After three intense presidential debates, order  Hillary Clinton and Donald Trumpmanaged to agree on at least one thing: The Trans-Pacific Partnership is bad for America, in part because many trade deals have supposedly caused trade deficits. Unfortunately, they’re both wrong. The country would be better served by candidates who speak frankly about the complexity of international commerce—rather than offer murky platitudes about supposedly harmful trade agreements. The U.S. had a $334.1 billion trade deficit with China in 2015, including services, according to the Commerce Department’s Bureau of Economic Analysis. It also had a $77.3 billion deficit with Germany and $55.4 billion with Japan. What do all these countries have in common? None have trade agreements with the U.S. Mr. Trump can’t “renegotiate” trade deals that were never negotiated. The U.S. also maintains trade surpluses with many countries. It ran a $31.7 billion trade surplus with Hong Kong last year, $12 billion with the United Kingdom and $17.5 billion with Singapore.
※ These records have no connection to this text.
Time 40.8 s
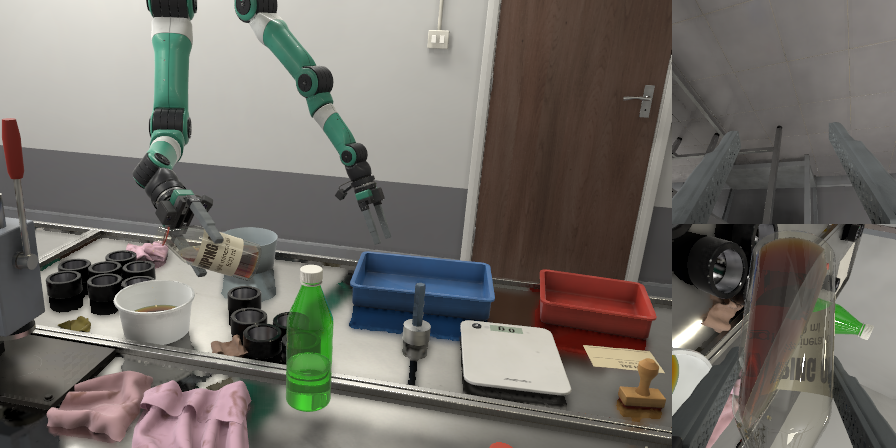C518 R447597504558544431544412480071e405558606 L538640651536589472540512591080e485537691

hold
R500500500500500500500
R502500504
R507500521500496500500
Although a few trade surplus partners have free-trade agreements with the U.S., it would be incongruous to attribute both surpluses and deficits to such accords. This bipartisan hullabaloo about some alleged link between trade deals and trade deficits is simply false—politically convenient fiction.

International Economic Law – Vietnam's reluctance to ratify the TPP is bad news for Washington (Nikkei Asia, 27 October 2016)

Vietnam's decision to hold off ratifying the Trans-Pacific Partnership is a further blow to the beleaguered trade pact and a setback for American economic ambitions in Asia. The 12-nation TPP is aimed at liberalizing trade and investment in the Asia-Pacific region, and Vietnam has been hoping that its participation in the deal will lead to an increase in exports. But even in the U.S., which led negotiations for the pact, approval of the TPP is nowhere in sight. This apparently convinced Vietnam to proceed slowly as well. An official in the secretariat of the Vietnamese parliament told reporters on Oct. 18 that approval of the TPP is not on the agenda for the current legislative session, which runs through late November, making it certain that the country will not ratify the pact this year. Nguyen Thi Kim Ngan, chairwoman of the parliament, said in September that Vietnam's ratification would depend on factors such as moves by other negotiating members of the TPP and the outcome of the Nov. 8 presidential election in the U.S.

At the same time, the Philippines, which was considering joining the TPP after Vietnam, has apparently changed its stance in recent weeks, moving away from Washington and closer to Beijing. With ratification of the TPP looking more likely to stall in a number of countries, the influence of the U.S. in Asia appears to be rapidly weakening.